Congress spares feds from online disclosure
Repeal of part of the STOCK Act passes with no fanfare, little explanation.
With no debate, the Senate and House moved quickly this week to pass legislation that repeals a key part of a law enacted a year ago that was intended to increase financial disclosure by senior federal employees. The step had been urged by a private report issued two weeks ago, which concluded that the new requirements would pose a national security risk for some employees.

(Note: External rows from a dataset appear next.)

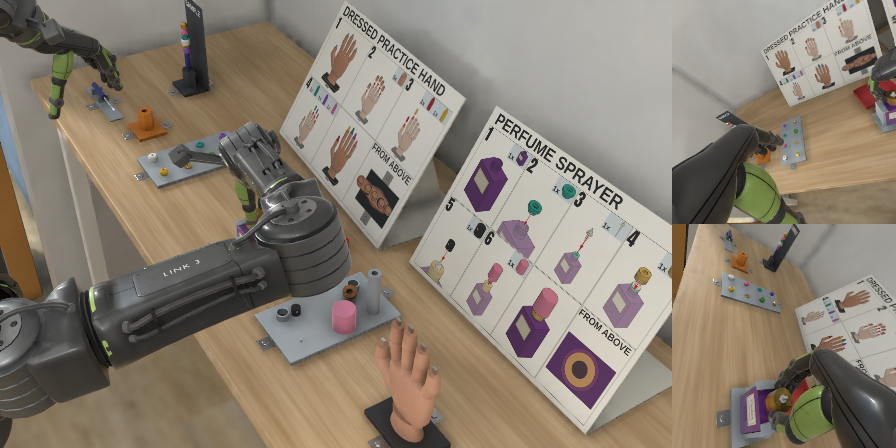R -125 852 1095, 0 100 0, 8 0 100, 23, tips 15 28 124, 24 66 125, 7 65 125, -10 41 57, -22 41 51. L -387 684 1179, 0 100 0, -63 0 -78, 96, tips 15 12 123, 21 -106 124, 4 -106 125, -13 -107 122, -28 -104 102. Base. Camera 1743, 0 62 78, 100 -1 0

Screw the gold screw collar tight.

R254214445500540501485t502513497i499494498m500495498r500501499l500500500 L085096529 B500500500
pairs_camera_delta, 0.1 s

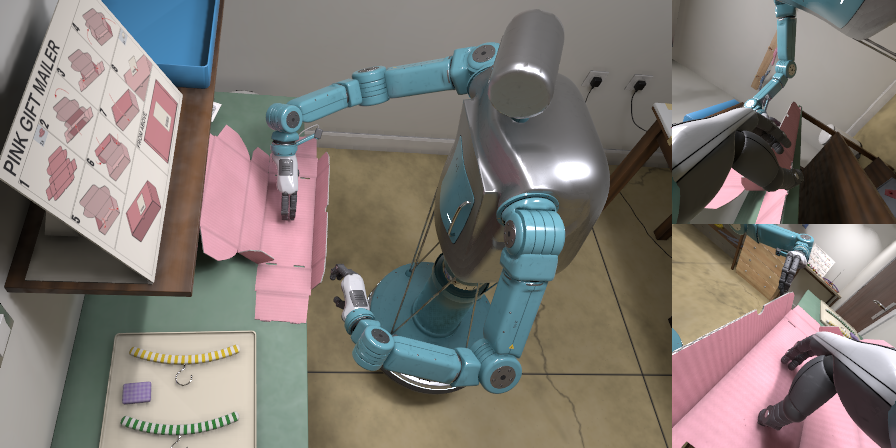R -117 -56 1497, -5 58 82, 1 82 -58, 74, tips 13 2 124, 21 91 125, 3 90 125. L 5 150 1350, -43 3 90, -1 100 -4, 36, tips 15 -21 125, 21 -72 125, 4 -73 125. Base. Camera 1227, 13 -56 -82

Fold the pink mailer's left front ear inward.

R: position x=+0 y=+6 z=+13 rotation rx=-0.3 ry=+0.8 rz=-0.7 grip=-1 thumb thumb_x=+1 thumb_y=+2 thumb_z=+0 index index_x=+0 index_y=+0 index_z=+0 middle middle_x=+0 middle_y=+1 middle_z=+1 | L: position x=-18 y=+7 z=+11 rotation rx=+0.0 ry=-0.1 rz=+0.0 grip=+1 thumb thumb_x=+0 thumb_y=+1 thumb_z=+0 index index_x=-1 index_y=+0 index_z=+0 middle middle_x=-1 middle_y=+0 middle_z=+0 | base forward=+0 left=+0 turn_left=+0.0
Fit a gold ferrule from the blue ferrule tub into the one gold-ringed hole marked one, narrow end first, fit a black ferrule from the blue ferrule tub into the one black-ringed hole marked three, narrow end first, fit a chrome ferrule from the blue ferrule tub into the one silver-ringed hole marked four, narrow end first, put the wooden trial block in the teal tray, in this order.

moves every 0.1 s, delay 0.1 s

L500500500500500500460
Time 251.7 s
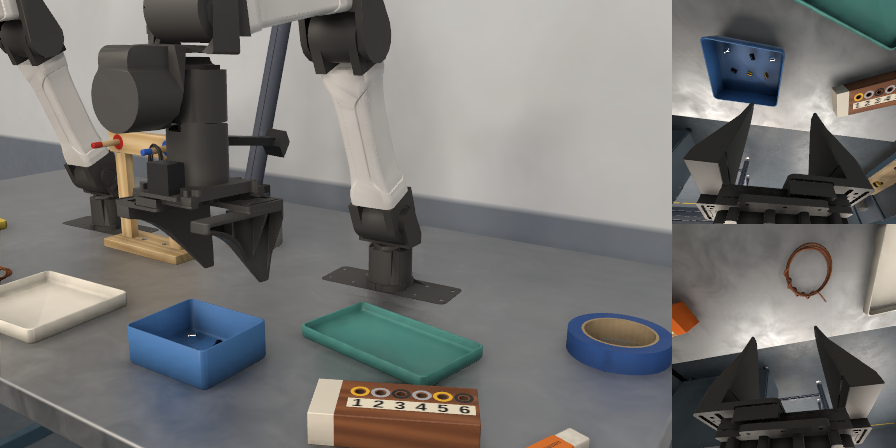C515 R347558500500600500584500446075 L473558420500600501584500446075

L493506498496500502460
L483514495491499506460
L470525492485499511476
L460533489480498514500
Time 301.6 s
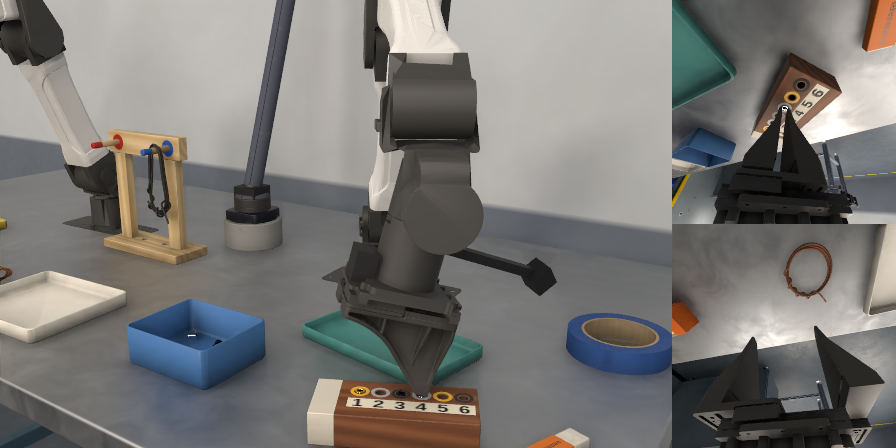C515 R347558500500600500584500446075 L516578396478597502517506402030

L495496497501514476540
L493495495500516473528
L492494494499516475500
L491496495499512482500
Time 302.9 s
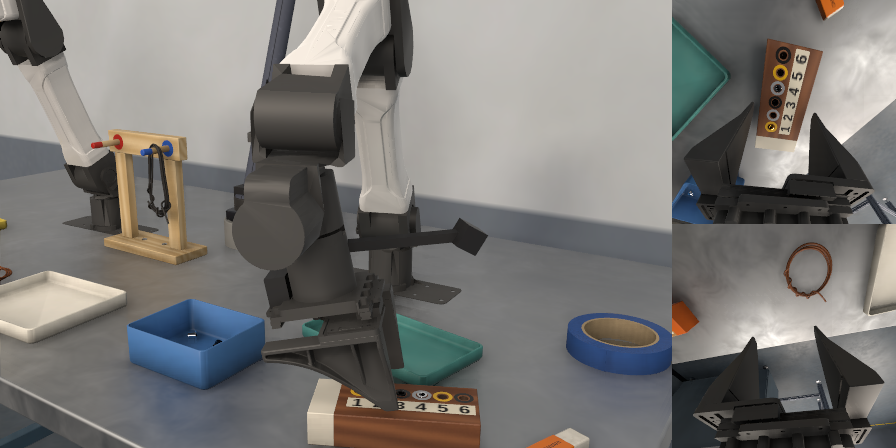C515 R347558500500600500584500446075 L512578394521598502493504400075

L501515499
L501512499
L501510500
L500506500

The repeal effort was approved with a notable lack of disclosure: no committee action or advance notice of floor action by leaders in the Senate or House. In each chamber, the week's scheduled legislative action already had been concluded before passage of the measure that strikes the new rules, which have stirred intense private objections by many legislative and executive branch senior aides.
The Senate approved the bill late on April 11 when Sen. Christopher Coons, (D-Del.), acting on behalf of Senate leaders, called up the measure that had been introduced earlier that day. He offered no explanation of the bill, which includes complex parliamentary details.

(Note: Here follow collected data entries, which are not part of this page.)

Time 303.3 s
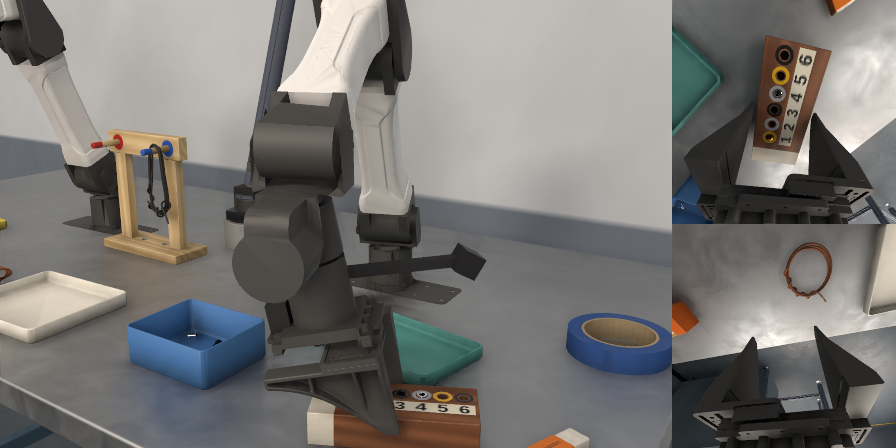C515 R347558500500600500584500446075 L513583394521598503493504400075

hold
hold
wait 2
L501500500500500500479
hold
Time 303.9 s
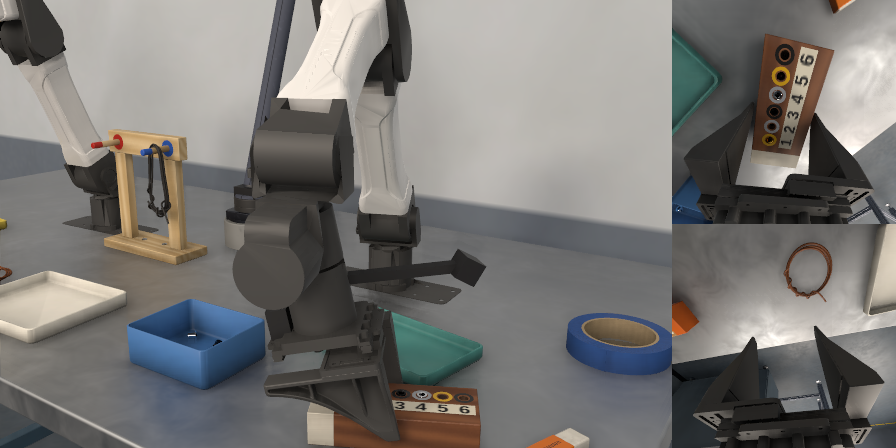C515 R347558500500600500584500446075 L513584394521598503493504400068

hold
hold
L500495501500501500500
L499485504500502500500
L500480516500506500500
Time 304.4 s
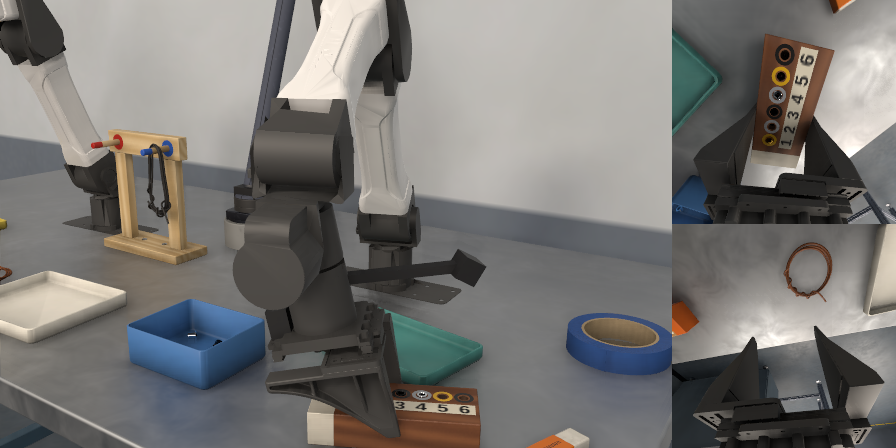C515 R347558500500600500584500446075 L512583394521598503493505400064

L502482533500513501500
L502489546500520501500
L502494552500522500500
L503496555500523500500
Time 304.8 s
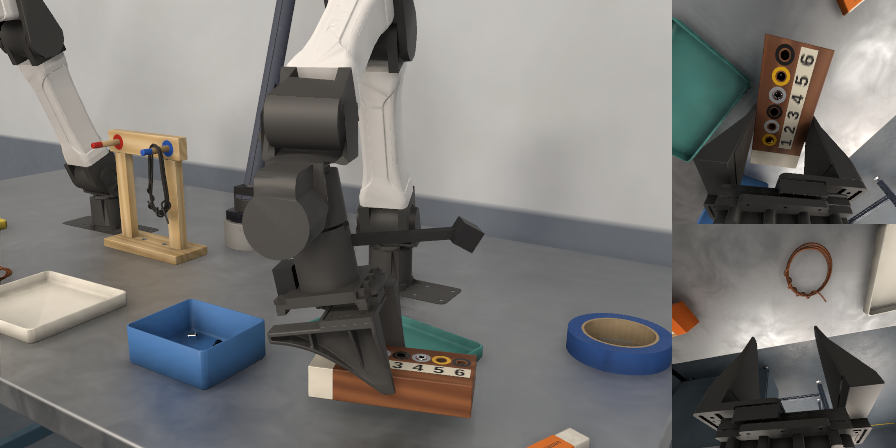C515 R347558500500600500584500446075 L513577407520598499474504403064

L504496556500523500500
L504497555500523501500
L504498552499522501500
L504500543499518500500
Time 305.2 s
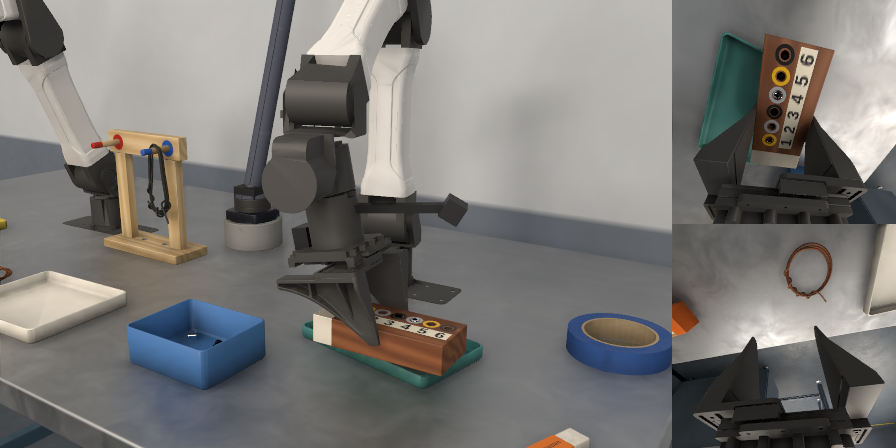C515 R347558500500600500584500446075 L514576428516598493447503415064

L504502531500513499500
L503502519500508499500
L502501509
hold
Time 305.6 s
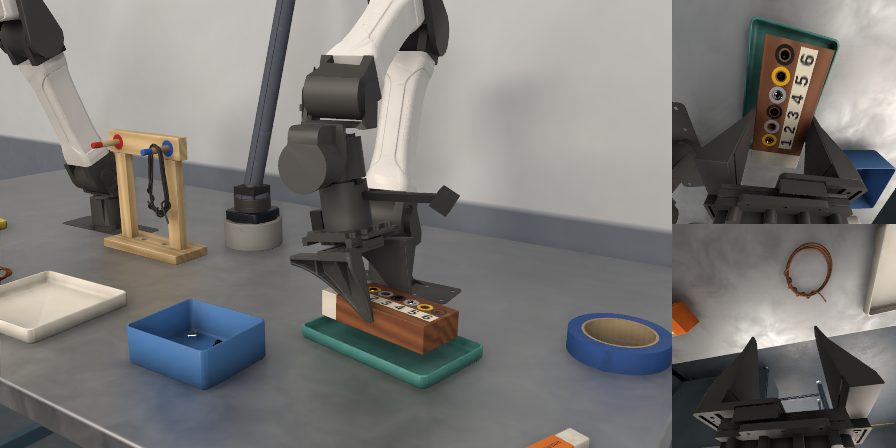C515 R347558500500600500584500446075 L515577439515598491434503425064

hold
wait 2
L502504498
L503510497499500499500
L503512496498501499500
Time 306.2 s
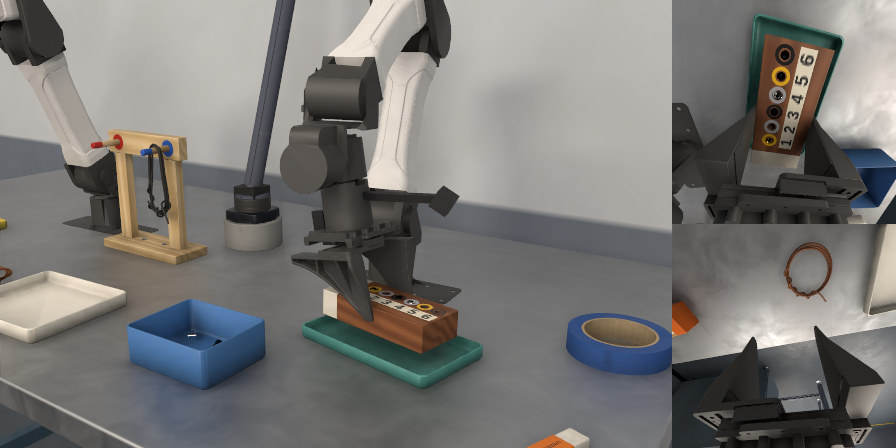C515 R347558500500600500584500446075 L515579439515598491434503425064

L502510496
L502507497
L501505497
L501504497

The bill largely waived the requirement for on-line posting of financial transactions, which was included in the Stop Trading on Congressional Knowledge (STOCK) Act—a Senate-initiated bill that was passed overwhelmingly by both chambers. According to the measure, the only persons who would remain covered by the disclosure requirement are the President, Vice President, presidential nominees, members of Congress, and candidates for Congress.
The House passed the bill at noon on April 12; no lawmaker spoke about the measure, according to the daily proceedings that are reliably maintained by the House press gallery. President Obama presumably will sign the measure prior to the scheduled April 15 deadline when the new rules would take effect. The bill would not affect other provisions of the STOCK Act that impose other financial disclosure requirements, including restrictions on insider trading, but without Internet posting.

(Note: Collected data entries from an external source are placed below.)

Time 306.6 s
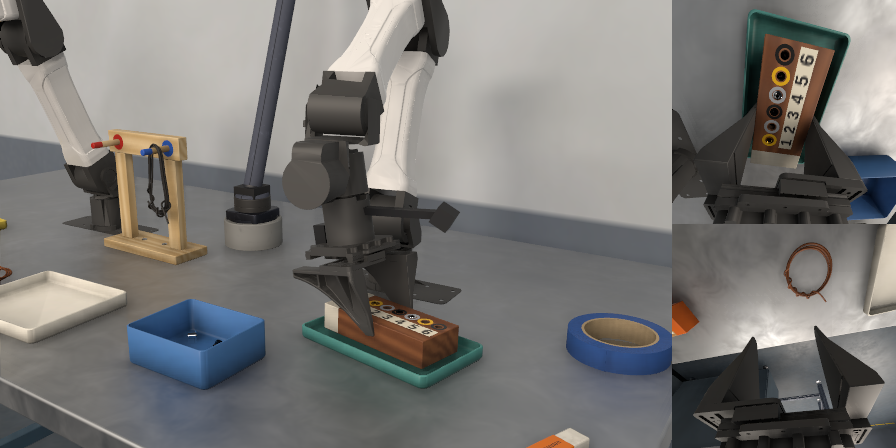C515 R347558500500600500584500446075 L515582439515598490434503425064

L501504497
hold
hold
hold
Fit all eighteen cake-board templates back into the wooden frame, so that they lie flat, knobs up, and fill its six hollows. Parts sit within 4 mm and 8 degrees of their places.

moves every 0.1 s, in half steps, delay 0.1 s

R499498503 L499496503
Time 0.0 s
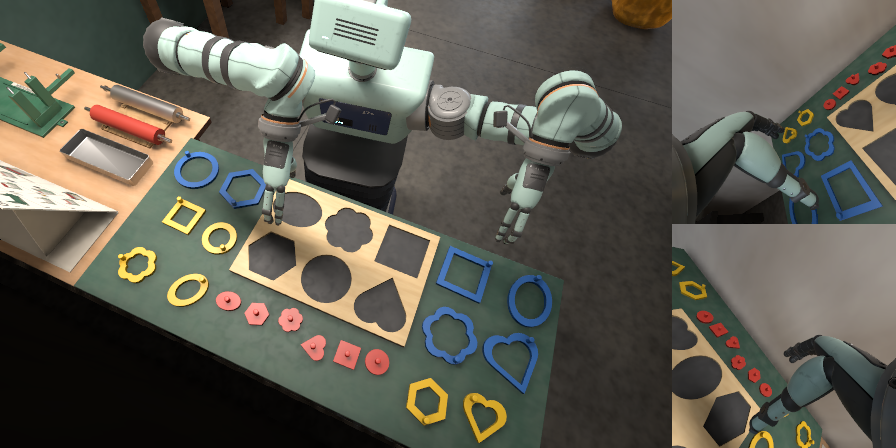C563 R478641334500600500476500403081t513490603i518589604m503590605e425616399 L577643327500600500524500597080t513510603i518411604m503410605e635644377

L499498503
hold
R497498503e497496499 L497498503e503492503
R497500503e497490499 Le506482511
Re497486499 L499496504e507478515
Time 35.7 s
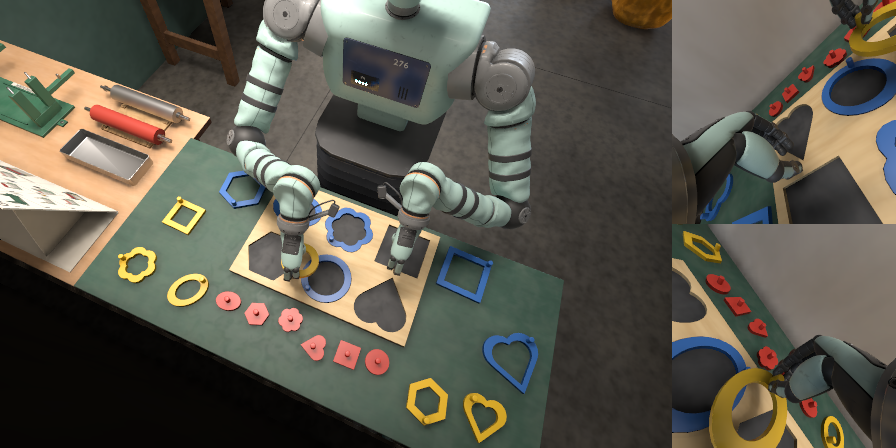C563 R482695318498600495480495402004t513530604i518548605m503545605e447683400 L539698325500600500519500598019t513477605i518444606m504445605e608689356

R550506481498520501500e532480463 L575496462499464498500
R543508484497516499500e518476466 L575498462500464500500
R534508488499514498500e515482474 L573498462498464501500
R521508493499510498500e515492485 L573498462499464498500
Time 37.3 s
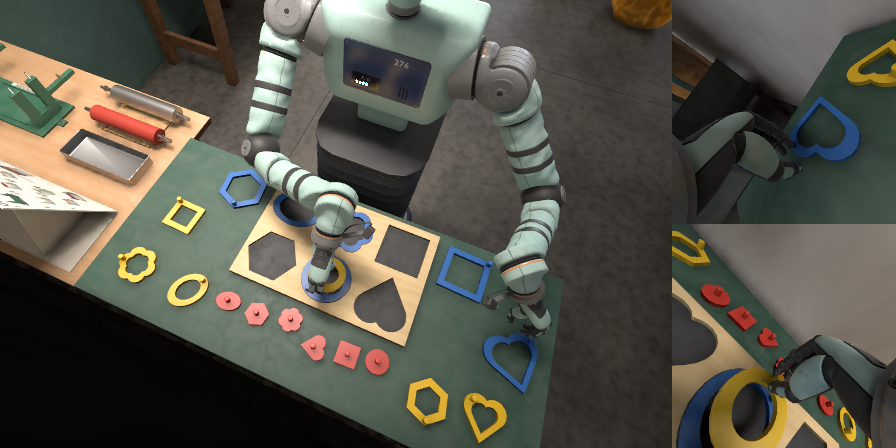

Sponsors of the proposal last year described the STOCK Act as a measure to "restore the public's confidence in Congress." That law—which was expanded to cover top employees throughout federal agencies--was triggered by a report by CBS News' "60 Minutes" that described rampant insider trading by members of Congress.
But the March 28 report of the National Academy of Public Administration concluded after a four-month private study with dozens of interviews that its requirements "impose unwarranted risk to national security and law enforcement, as well as threaten agency missions, individual safety and privacy."